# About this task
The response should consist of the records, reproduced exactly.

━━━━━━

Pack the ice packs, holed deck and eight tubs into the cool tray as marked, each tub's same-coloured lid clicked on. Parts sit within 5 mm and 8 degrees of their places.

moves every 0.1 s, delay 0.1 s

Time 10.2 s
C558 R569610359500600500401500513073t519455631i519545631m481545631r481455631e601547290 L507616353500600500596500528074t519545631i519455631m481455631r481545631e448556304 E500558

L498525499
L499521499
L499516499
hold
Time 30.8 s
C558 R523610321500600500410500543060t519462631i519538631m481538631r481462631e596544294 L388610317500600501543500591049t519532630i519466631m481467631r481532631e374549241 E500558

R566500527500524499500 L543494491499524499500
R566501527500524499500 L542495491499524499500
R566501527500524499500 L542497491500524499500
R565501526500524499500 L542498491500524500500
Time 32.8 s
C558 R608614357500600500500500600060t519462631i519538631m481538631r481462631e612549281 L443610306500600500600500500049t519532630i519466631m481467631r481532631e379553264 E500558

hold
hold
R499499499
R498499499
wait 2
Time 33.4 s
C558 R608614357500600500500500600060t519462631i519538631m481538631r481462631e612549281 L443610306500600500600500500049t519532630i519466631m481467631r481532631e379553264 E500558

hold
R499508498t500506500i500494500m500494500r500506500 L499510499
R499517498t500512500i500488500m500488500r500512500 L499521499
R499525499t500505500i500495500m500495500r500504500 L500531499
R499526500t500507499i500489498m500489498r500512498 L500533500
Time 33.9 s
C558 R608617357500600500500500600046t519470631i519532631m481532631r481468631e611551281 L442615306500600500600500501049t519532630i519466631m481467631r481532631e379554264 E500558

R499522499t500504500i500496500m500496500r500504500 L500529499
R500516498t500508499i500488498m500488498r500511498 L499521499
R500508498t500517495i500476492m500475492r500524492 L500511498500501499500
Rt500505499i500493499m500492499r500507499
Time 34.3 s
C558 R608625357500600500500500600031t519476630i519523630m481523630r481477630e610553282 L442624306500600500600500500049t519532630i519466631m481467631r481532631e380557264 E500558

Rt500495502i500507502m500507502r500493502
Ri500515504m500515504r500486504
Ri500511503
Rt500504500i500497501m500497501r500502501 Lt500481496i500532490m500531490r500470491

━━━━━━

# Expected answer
Pack the ice packs, holed deck and eight tubs into the cool tray as marked, each tub's same-coloured lid clicked on. Parts sit within 5 mm and 8 degrees of their places.

moves every 0.1 s, delay 0.1 s

Time 10.2 s
C558 R569610359500600500401500513073t519455631i519545631m481545631r481455631e601547290 L507616353500600500596500528074t519545631i519455631m481455631r481545631e448556304 E500558

L498525499
L499521499
L499516499
hold
Time 30.8 s
C558 R523610321500600500410500543060t519462631i519538631m481538631r481462631e596544294 L388610317500600501543500591049t519532630i519466631m481467631r481532631e374549241 E500558

R566500527500524499500 L543494491499524499500
R566501527500524499500 L542495491499524499500
R566501527500524499500 L542497491500524499500
R565501526500524499500 L542498491500524500500
Time 32.8 s
C558 R608614357500600500500500600060t519462631i519538631m481538631r481462631e612549281 L443610306500600500600500500049t519532630i519466631m481467631r481532631e379553264 E500558

hold
hold
R499499499
R498499499
wait 2
Time 33.4 s
C558 R608614357500600500500500600060t519462631i519538631m481538631r481462631e612549281 L443610306500600500600500500049t519532630i519466631m481467631r481532631e379553264 E500558

hold
R499508498t500506500i500494500m500494500r500506500 L499510499
R499517498t500512500i500488500m500488500r500512500 L499521499
R499525499t500505500i500495500m500495500r500504500 L500531499
R499526500t500507499i500489498m500489498r500512498 L500533500
Time 33.9 s
C558 R608617357500600500500500600046t519470631i519532631m481532631r481468631e611551281 L442615306500600500600500501049t519532630i519466631m481467631r481532631e379554264 E500558

R499522499t500504500i500496500m500496500r500504500 L500529499
R500516498t500508499i500488498m500488498r500511498 L499521499
R500508498t500517495i500476492m500475492r500524492 L500511498500501499500
Rt500505499i500493499m500492499r500507499
Time 34.3 s
C558 R608625357500600500500500600031t519476630i519523630m481523630r481477630e610553282 L442624306500600500600500500049t519532630i519466631m481467631r481532631e380557264 E500558

Rt500495502i500507502m500507502r500493502
Ri500515504m500515504r500486504
Ri500511503
Rt500504500i500497501m500497501r500502501 Lt500481496i500532490m500531490r500470491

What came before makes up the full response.